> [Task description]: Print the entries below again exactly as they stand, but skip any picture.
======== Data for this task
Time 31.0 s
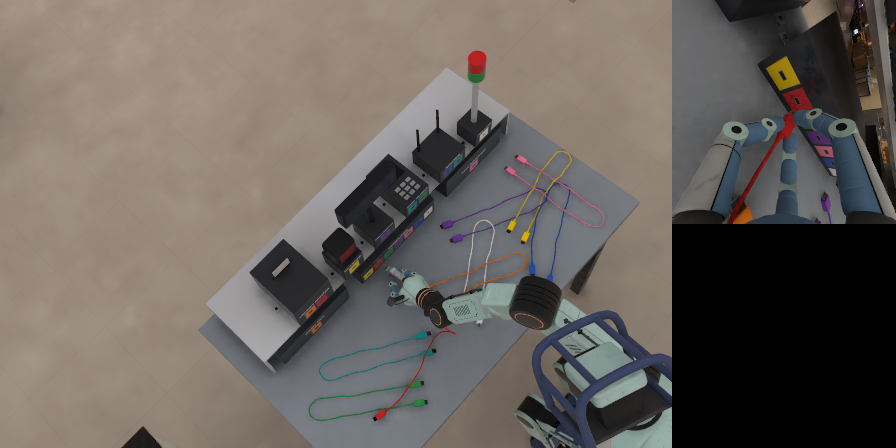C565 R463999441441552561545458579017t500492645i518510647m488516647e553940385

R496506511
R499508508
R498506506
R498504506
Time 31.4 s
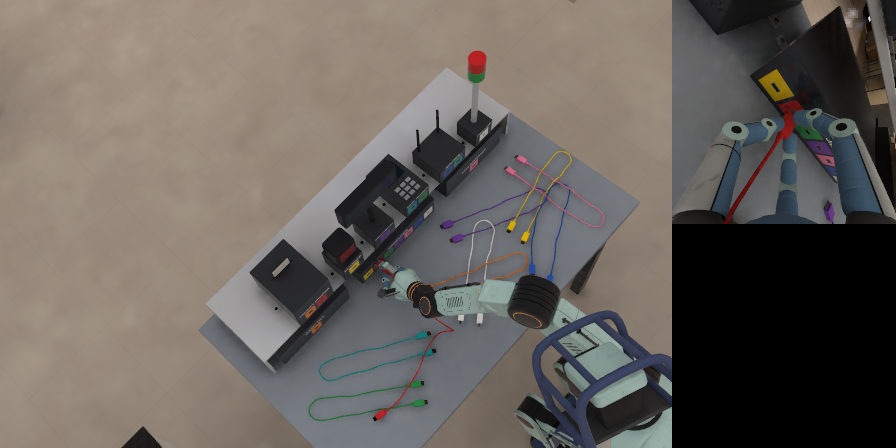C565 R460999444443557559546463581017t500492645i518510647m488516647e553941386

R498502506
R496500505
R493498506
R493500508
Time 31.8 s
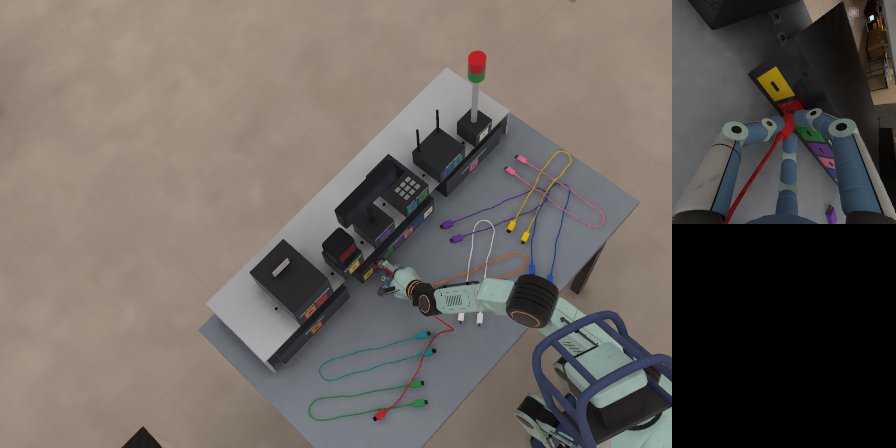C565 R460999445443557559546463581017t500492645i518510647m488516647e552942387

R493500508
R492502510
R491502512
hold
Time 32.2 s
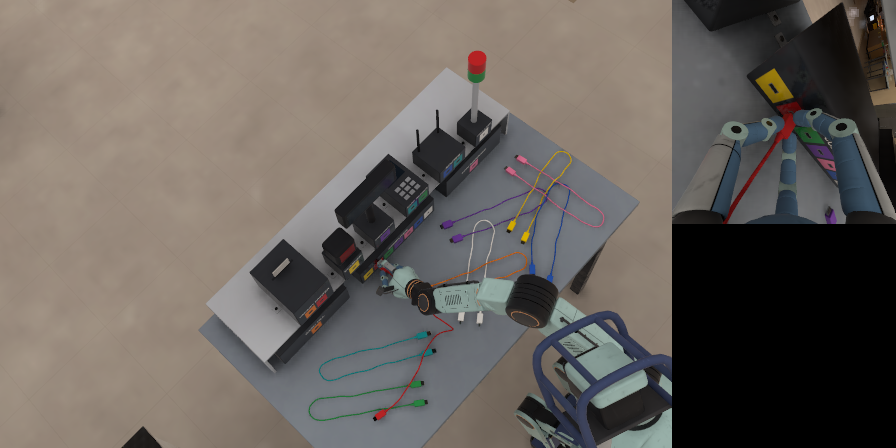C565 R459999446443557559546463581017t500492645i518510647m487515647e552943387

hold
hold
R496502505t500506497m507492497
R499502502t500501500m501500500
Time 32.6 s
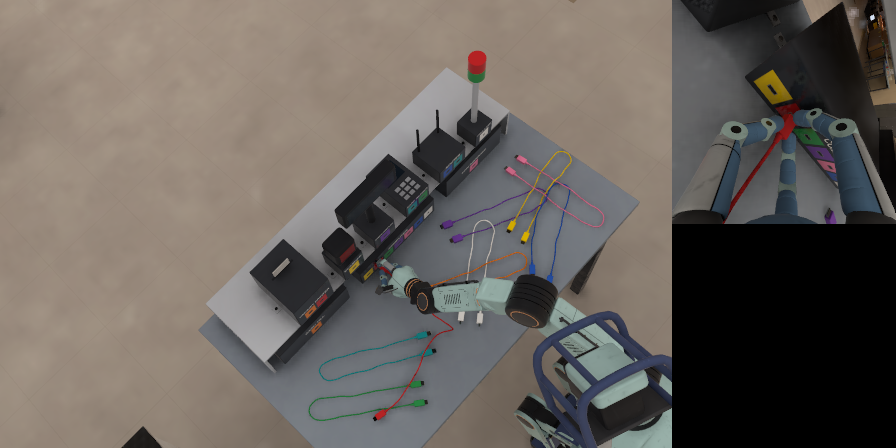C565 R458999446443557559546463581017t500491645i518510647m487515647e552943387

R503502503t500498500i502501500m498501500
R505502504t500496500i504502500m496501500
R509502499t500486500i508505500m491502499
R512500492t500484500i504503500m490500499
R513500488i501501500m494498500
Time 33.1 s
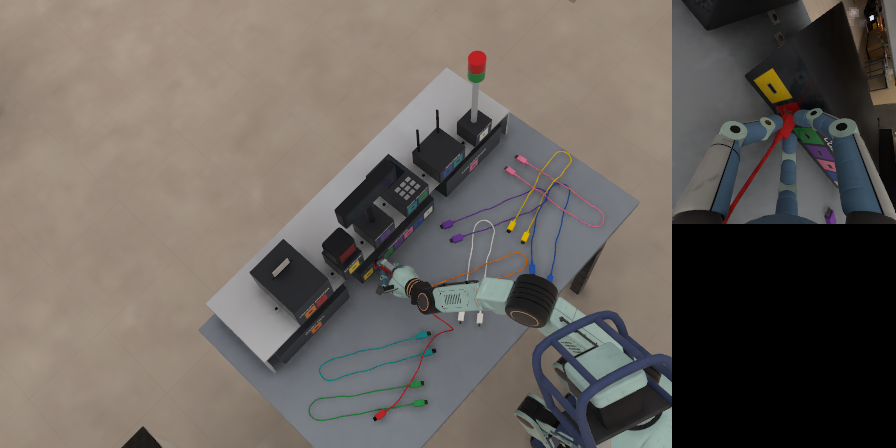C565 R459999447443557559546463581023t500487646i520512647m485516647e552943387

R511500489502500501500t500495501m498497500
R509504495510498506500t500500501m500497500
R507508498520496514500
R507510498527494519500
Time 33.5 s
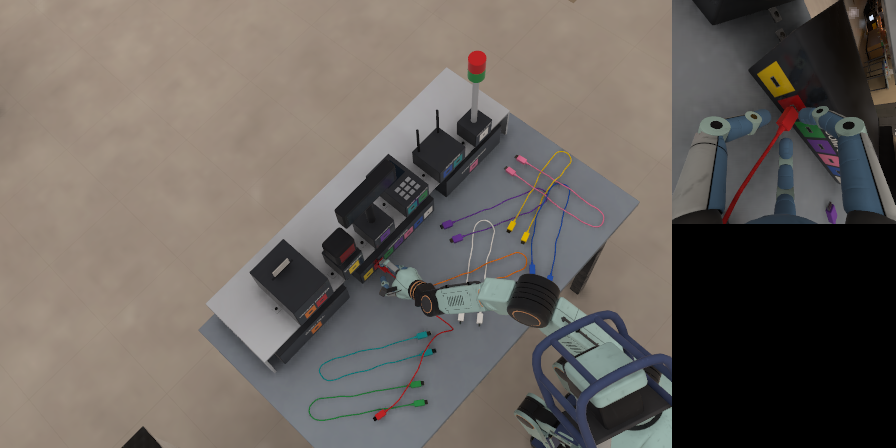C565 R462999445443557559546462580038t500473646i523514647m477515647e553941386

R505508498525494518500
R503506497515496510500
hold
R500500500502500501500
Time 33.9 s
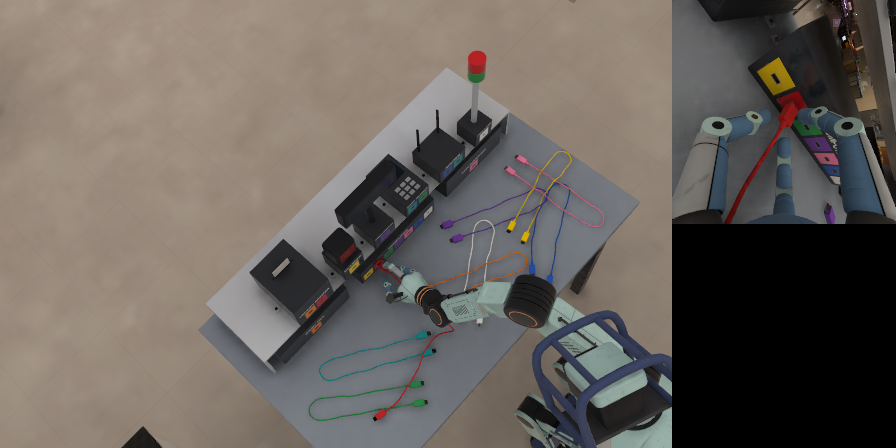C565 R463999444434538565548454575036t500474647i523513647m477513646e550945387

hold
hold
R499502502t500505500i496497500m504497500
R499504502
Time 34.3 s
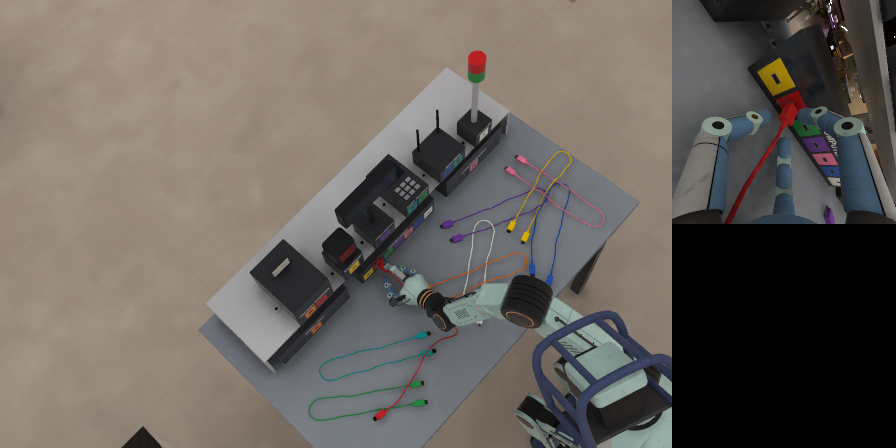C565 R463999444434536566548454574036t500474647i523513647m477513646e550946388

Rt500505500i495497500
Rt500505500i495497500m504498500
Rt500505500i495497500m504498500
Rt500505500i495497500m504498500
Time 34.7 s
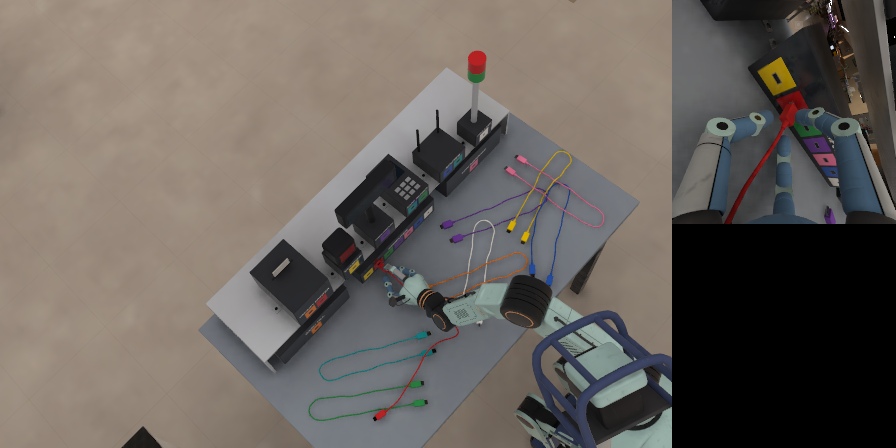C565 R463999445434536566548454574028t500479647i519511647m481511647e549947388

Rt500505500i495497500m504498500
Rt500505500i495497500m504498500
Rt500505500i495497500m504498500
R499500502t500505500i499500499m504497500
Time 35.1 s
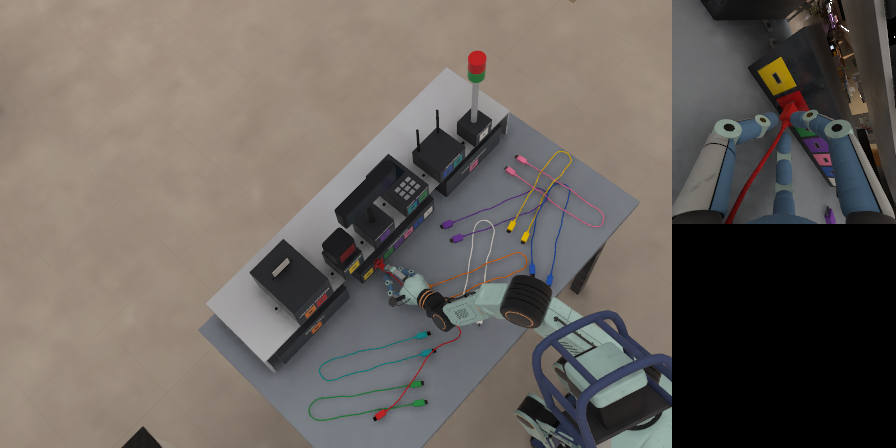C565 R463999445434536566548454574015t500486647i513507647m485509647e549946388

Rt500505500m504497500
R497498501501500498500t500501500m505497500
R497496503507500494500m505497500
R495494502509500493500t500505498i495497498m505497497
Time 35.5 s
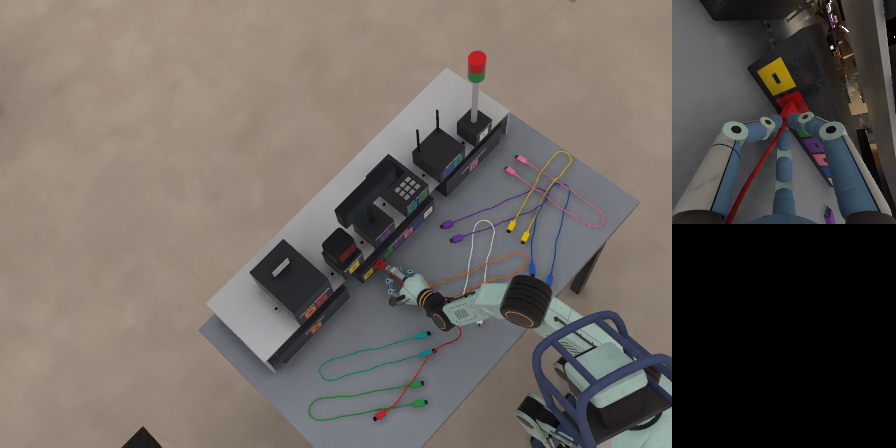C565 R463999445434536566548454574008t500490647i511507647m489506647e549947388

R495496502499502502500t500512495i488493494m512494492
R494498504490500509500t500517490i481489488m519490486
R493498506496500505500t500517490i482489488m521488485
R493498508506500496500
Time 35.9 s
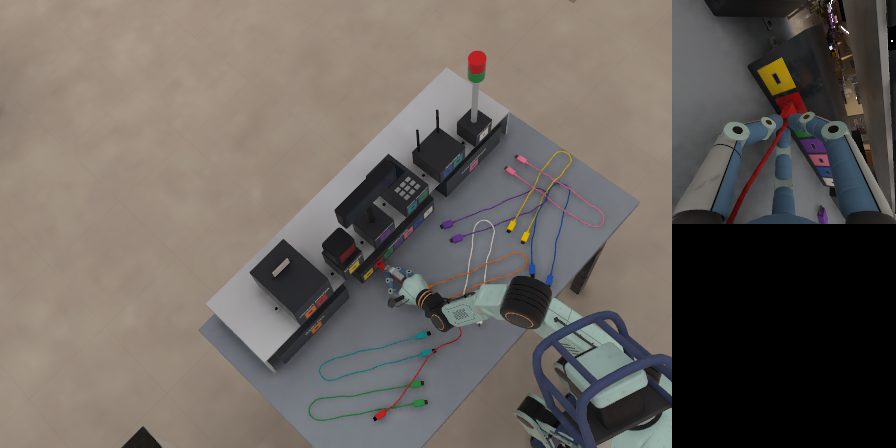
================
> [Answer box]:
Time 31.0 s
C565 R463999441441552561545458579017t500492645i518510647m488516647e553940385

R496506511
R499508508
R498506506
R498504506
Time 31.4 s
C565 R460999444443557559546463581017t500492645i518510647m488516647e553941386

R498502506
R496500505
R493498506
R493500508
Time 31.8 s
C565 R460999445443557559546463581017t500492645i518510647m488516647e552942387

R493500508
R492502510
R491502512
hold
Time 32.2 s
C565 R459999446443557559546463581017t500492645i518510647m487515647e552943387

hold
hold
R496502505t500506497m507492497
R499502502t500501500m501500500
Time 32.6 s
C565 R458999446443557559546463581017t500491645i518510647m487515647e552943387

R503502503t500498500i502501500m498501500
R505502504t500496500i504502500m496501500
R509502499t500486500i508505500m491502499
R512500492t500484500i504503500m490500499
R513500488i501501500m494498500
Time 33.1 s
C565 R459999447443557559546463581023t500487646i520512647m485516647e552943387

R511500489502500501500t500495501m498497500
R509504495510498506500t500500501m500497500
R507508498520496514500
R507510498527494519500
Time 33.5 s
C565 R462999445443557559546462580038t500473646i523514647m477515647e553941386

R505508498525494518500
R503506497515496510500
hold
R500500500502500501500
Time 33.9 s
C565 R463999444434538565548454575036t500474647i523513647m477513646e550945387

hold
hold
R499502502t500505500i496497500m504497500
R499504502
Time 34.3 s
C565 R463999444434536566548454574036t500474647i523513647m477513646e550946388

Rt500505500i495497500
Rt500505500i495497500m504498500
Rt500505500i495497500m504498500
Rt500505500i495497500m504498500
Time 34.7 s
C565 R463999445434536566548454574028t500479647i519511647m481511647e549947388

Rt500505500i495497500m504498500
Rt500505500i495497500m504498500
Rt500505500i495497500m504498500
R499500502t500505500i499500499m504497500
Time 35.1 s
C565 R463999445434536566548454574015t500486647i513507647m485509647e549946388

Rt500505500m504497500
R497498501501500498500t500501500m505497500
R497496503507500494500m505497500
R495494502509500493500t500505498i495497498m505497497
Time 35.5 s
C565 R463999445434536566548454574008t500490647i511507647m489506647e549947388

R495496502499502502500t500512495i488493494m512494492
R494498504490500509500t500517490i481489488m519490486
R493498506496500505500t500517490i482489488m521488485
R493498508506500496500
Time 35.9 s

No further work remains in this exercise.